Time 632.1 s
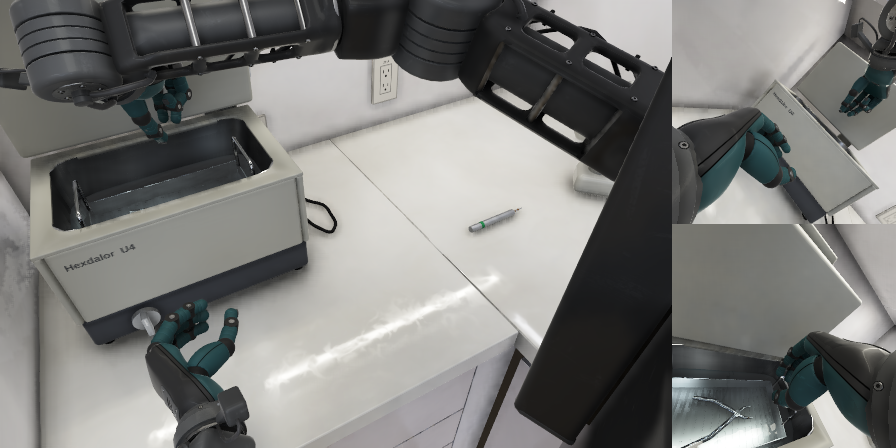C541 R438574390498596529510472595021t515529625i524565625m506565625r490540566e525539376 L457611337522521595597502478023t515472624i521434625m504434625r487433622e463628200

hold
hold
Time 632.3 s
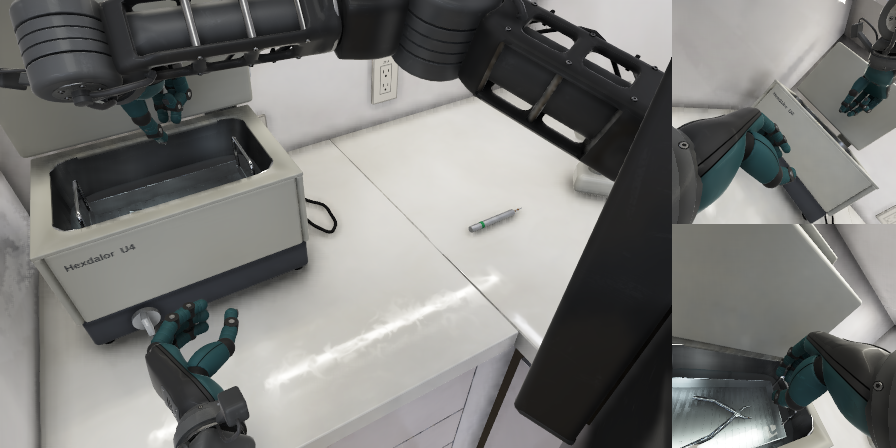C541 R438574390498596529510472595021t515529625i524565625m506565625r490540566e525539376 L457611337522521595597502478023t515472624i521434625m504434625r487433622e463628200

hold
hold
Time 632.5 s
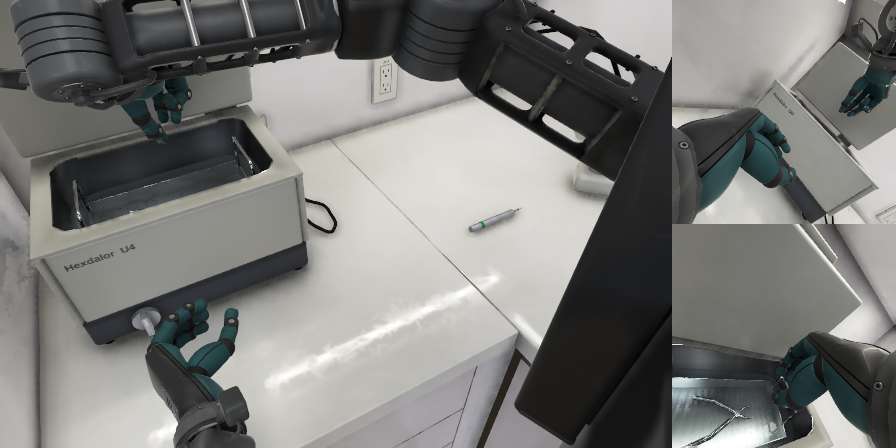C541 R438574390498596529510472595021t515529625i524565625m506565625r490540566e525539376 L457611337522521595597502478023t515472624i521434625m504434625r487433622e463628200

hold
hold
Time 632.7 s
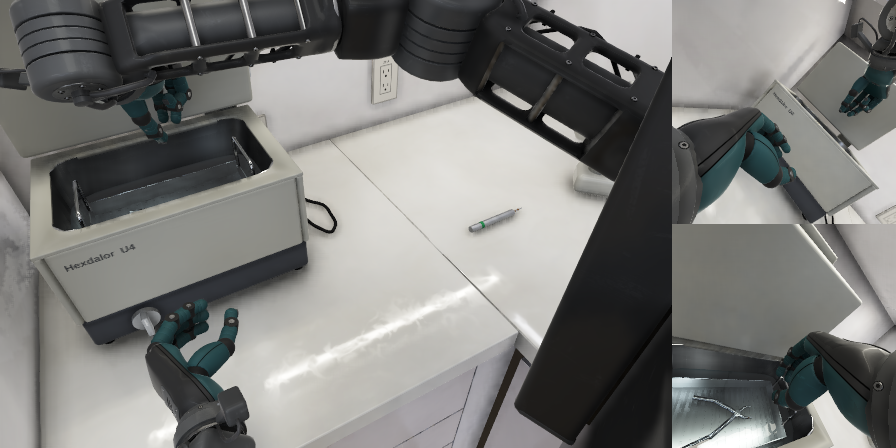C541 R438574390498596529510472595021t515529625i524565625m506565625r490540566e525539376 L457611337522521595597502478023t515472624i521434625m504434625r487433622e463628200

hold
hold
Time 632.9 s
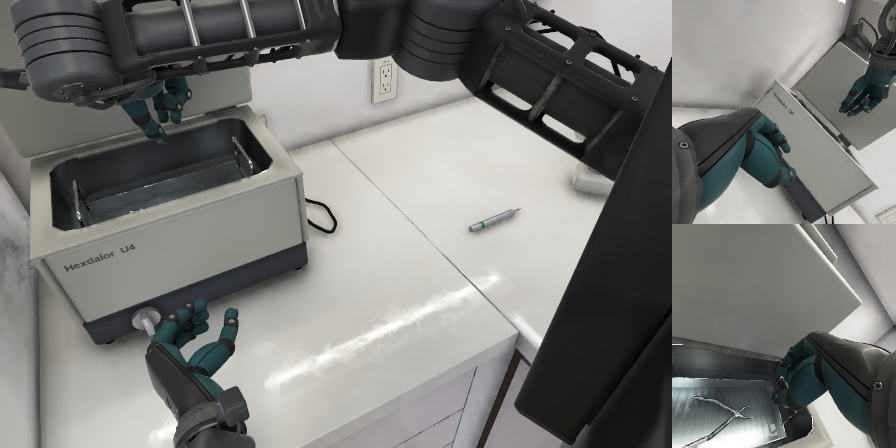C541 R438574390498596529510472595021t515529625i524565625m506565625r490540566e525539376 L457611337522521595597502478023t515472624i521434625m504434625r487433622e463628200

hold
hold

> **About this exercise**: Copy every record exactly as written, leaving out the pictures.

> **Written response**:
Time 632.1 s
C541 R438574390498596529510472595021t515529625i524565625m506565625r490540566e525539376 L457611337522521595597502478023t515472624i521434625m504434625r487433622e463628200

hold
hold
Time 632.3 s
C541 R438574390498596529510472595021t515529625i524565625m506565625r490540566e525539376 L457611337522521595597502478023t515472624i521434625m504434625r487433622e463628200

hold
hold
Time 632.5 s
C541 R438574390498596529510472595021t515529625i524565625m506565625r490540566e525539376 L457611337522521595597502478023t515472624i521434625m504434625r487433622e463628200

hold
hold
Time 632.7 s
C541 R438574390498596529510472595021t515529625i524565625m506565625r490540566e525539376 L457611337522521595597502478023t515472624i521434625m504434625r487433622e463628200

hold
hold
Time 632.9 s
C541 R438574390498596529510472595021t515529625i524565625m506565625r490540566e525539376 L457611337522521595597502478023t515472624i521434625m504434625r487433622e463628200

hold
hold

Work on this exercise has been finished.